Performance is not everything

Tristam MacDonald swiftcoder at gmail.com
Fri Aug 17 08:33:08 PDT 2007


In general, Sisal is no longer-winded than C. However, it isn't a C like 
language, though trivial examples show some similarities. It is a 
functional language, and one based on mathematical process (perhaps most 
similar to Erlang), and while more advanced than the C-family in 
expressiveness, correctness and parallelism, C programmers seem to have 
a lot of trouble transitioning to these sorts of languages (hell, even 
Scheme seems to be a stretch for many).

Deewiant wrote:
> Henrik wrote:
>> I found this article on wikipedia today: http://en.wikipedia.org/wiki/SISAL
>>
>> "SISAL (Streams and Iteration in a Single Assignment Language) is a
>> general-purpose single assignment functional programming language with strict
>> semantics, implicit parallelism, and efficient array handling."
>>
>> On top of automatic parallelism and whatnot, the article claims that it
>> outperforms C. Sounds great!
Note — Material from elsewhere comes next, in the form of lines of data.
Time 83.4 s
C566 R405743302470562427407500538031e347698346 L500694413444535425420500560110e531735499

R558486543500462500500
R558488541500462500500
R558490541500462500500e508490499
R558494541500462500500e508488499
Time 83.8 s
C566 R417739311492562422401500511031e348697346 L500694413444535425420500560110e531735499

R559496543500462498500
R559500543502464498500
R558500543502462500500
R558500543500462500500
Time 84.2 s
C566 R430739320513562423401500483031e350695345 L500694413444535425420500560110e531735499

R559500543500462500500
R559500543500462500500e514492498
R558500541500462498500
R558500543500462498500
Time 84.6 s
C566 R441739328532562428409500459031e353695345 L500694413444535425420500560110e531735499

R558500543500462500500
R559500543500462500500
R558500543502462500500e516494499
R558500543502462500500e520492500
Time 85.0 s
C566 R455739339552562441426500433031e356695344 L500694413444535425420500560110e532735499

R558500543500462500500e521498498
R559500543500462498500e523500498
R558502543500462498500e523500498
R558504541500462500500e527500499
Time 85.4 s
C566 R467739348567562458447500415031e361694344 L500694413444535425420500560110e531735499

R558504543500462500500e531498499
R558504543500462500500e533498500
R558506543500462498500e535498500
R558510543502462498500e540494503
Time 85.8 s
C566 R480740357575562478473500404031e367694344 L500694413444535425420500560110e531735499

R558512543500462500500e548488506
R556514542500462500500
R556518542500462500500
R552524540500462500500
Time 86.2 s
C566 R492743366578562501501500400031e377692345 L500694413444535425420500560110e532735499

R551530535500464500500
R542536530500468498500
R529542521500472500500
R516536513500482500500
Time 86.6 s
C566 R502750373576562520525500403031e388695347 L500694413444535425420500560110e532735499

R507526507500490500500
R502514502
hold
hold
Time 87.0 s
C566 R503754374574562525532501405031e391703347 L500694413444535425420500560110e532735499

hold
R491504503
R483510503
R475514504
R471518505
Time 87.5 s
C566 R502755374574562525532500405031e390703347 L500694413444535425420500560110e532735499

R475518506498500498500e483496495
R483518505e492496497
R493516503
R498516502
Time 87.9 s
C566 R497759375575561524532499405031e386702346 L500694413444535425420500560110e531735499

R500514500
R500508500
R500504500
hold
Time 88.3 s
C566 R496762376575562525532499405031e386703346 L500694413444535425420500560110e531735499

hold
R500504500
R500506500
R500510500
So is this the Next Big Language(tm)? Nope. It's
>> been around since 1986.
>>
>> It reminded me that performance must only be a small part of whether a
>> language is widely adopted or not. So what determines whether people start
>> using a language? Is it only a matter of inertia, tradition, habit and prior
>> investments? Or are there more complex considerations to be taken into
>> considerations?
>>
>> Why haven't we been writing applications and games in SISAL the last 21
>> years? In ten years, will people look back at D and ask themselves the same
>> thing or is D:s future different? If so, why?
> 
> Here's one possible reason: http://hackety.org/2007/08/15/oneLinersAreCrucial.html
> 
> I don't know SISAL, but I doubt you can be productive with it within an hour (or
> 15 minutes, as suggested). With scripting languages like Python or Ruby, you can.
> 
> I'd say that with D, it's the case only if you already know C or C++, maybe also
> Java. D isn't a very beginner-oriented language.